Drumnadrochit
From Uncyclopedia, the content-free encyclopedia.
Warning! Once you read this page you can't unread it and may be left with disturbing knowledge of the seemingly innocuous village that is Drumnadrochit!!!
It smells of shit.
It's true, for at least 9 months of the year Drumnadrochit smells largely of cow crap. This is not the fault of its local people but merely a natural problem caused by the high amount of cattle they keep. However, the piles of human faeces found in the streets is indeed the locals' fault. The primary export of Drum is actually shit which is used for a variety of purposes: manure, bedding, decoration, electricity and its "mayor". It is also a local delicacy when mixed with an alcoholic beverage which leads us to Drumnadrochit's second biggest export - drunks. The majority of people in Drum are drunk for at least 27 hours a day and those who are not are considered outsiders, freaks and witch-like, often resulting in their being burned at the stake, usually either on November 5th or at Hogmanay, though there are sporadic outbursts of witchburning throughout the year, to the delight of tourists in search of local colour. The government initially tried to combat this problem fearing the alcoholic fumes from Drum may have an adverse effect on neighbouring areas but realised their efforts were futile and accepted they would have to work around this problem instead. To do this they increased the demand for Drumnadrochian shit to increase the work force and immprove the economy of Drum. This shit they then reproccesssed and refined until it became an alcoholic liquor which they sold back to the town. This means the people of Drumnadrochit are able to maintain both their economy and drinking habits without causing others pain (much pain).

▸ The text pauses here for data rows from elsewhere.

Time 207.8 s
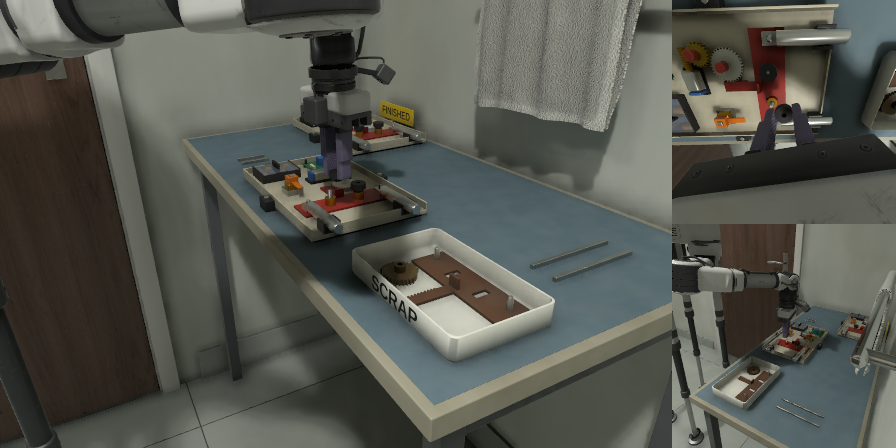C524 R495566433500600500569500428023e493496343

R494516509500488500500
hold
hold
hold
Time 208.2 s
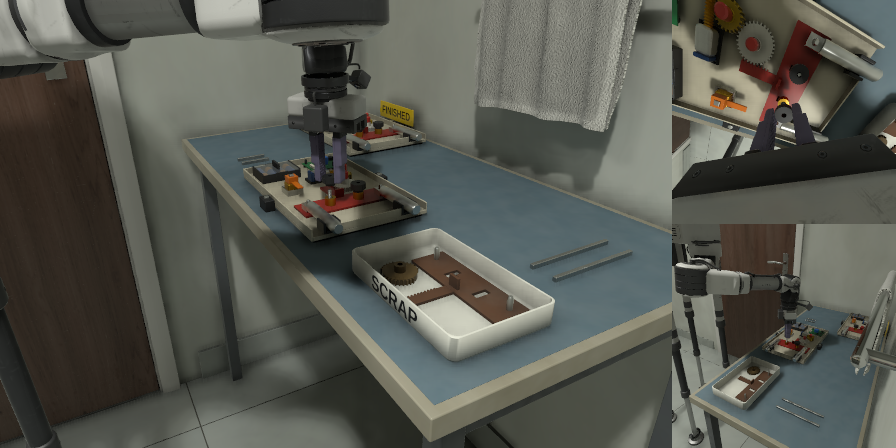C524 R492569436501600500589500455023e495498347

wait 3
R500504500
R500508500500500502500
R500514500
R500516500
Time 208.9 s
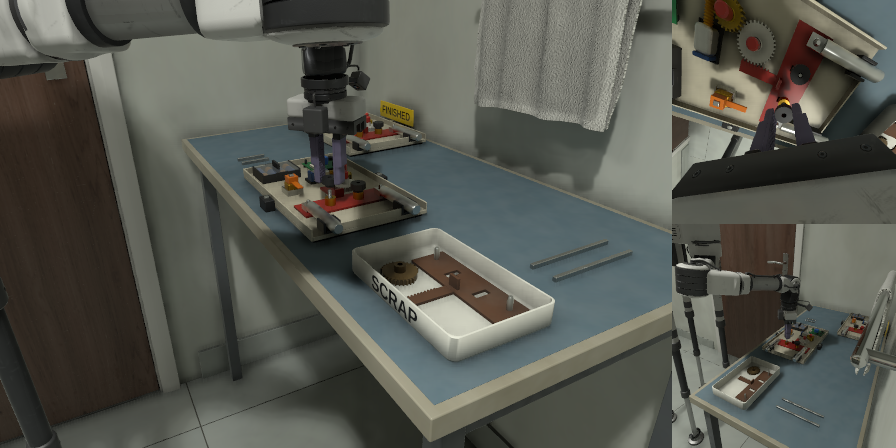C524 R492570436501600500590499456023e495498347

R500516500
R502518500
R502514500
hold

Drumnadrochit isn't exactly a place, it's more of a state of mind.
The picture to the right is Drumnadrochit's most famous cow shit which strongly resembles Urquhart Castle.
Contents |
[edit] The History Of Drumnadrochit
Drumnadrochit was initially founded by the great Roman commander Homodrunkess Colonius. One of the few Roman battalions to make it past the border found itself stranded on the shores of Loch Ness. In exchange for his freedom, Colonius agreed to construct a road from Inverness to Fort William as the crow flies. Of course, following a Scottish crow, particularly one living so far North, the crow could not fly in a straight line for long, so in contrast to the usual form of the Roman road, the winding road along the Loch resulted. When the road was eventually finished Colonius decided he had become rather attached to the Scottish countryside and so he built a tavern along the road for weary travellers. Settlers, excited about the prospect of alcohol only a few yards away, built houses around the tavern. The population grew and soon the settlement became a town. And thus Drumnadrochit was born.
Since then Drumnadrochit has seen good times and bad. It was the site of the 1756 battle between the English redcoats, with a vast army all wielding top of the line guns and protected by the best armour available, and the smaller army of Jacobites, armed with swords and wearing no underwear. After the English had been given a thorough licking, the people of Drum had to rebuild the town but chose to change the layout by building more than one road, being careful to ensure that no one still lived further than walking distance from the pub.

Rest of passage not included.